AlexsLemonade / alsf-scpca

Management and analysis tools for ALSF Single-cell Pediatric Cancer Atlas data.
BSD 3-Clause "New" or "Revised" License
0 stars 1 forks source link

Make genetic-demux into a full workflow #160

Closed jashapiro closed 2 years ago

jashapiro commented 2 years ago

This PR creates a genetic-demux.nf workflow that combines the earlier individual steps of genetic demultiplexing into a unified workflow that can run from start to finish with only specifying the input run to be processed.

In doing this, I deleted most of the test run setup from earlier workflows, created named workflows for each step with take and emit statements, and centralized parameters for specifying containers, files, and directories. So while there are a lot of changes, many of them are moving things around a bit and deleting mock data.

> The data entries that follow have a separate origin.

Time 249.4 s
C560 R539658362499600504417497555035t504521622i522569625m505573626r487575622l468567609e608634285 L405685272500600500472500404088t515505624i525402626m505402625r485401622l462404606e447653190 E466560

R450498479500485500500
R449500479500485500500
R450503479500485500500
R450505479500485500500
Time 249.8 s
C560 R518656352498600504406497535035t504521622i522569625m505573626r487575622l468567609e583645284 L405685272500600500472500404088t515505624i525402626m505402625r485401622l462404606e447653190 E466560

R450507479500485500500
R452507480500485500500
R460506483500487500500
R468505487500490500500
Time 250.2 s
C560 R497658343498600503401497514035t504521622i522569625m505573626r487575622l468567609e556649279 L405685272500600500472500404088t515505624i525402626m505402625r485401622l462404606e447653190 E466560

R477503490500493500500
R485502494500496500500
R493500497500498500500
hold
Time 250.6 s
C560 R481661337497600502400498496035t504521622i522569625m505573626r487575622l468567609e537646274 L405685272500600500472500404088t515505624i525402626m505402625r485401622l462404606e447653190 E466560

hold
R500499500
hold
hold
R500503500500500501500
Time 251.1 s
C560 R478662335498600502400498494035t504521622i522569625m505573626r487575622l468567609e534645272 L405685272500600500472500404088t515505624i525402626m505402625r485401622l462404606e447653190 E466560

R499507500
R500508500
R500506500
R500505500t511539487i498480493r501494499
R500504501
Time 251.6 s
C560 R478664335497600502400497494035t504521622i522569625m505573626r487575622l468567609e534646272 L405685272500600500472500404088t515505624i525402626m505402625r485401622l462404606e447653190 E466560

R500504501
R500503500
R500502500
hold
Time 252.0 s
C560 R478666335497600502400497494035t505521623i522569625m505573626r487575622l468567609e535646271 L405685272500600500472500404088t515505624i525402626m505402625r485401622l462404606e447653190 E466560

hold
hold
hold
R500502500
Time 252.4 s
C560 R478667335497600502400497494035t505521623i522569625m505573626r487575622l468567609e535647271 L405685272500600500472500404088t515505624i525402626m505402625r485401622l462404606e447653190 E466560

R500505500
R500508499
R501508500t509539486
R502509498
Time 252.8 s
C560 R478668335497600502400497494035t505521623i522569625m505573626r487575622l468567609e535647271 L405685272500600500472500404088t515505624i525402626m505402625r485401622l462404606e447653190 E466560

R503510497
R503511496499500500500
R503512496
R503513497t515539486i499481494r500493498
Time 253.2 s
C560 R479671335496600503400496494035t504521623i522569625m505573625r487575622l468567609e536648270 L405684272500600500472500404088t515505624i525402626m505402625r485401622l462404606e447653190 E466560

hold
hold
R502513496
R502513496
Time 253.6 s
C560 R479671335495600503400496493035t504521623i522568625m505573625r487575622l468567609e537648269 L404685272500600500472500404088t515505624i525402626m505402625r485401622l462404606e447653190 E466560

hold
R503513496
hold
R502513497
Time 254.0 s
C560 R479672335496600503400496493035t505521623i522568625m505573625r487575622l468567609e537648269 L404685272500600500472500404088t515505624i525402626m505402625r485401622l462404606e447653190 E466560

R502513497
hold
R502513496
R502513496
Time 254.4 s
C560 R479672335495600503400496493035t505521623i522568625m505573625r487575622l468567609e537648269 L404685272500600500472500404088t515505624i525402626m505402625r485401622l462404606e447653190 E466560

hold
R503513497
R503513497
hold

The biggest change/additions are:

  1. Adding logic to identify and build a channel of the bulk samples that are needed for reference genotyping.
  2. the logic for grouping samples by multiplex library for mpileup
  3. updating the workflow for cellsnp/vireo, which now includes more logic to pair the vcf files generated by mpileup with the starsolo runs.

I tried to leave comments to explain what is going on in each of those steps, but I might need to add more. nextflow can be a bit obtuse.

When running this, I found that some tweaks to the overall config were needed, so there are a few changes there as well.

Note that there is one process here that is not used: I was doing some testing with calling initial SNPs from the bulk data with cellsnp as well (what they call mode 2b). This is much faster than mpileup, but seemed in initial testing to give worse results, I may do a bit more testing with it, so I left the process there, even though no workflow currently uses it.

jashapiro commented 2 years ago

Merging as it is working now & I incorporated all feedback. Will probably need future tweaks!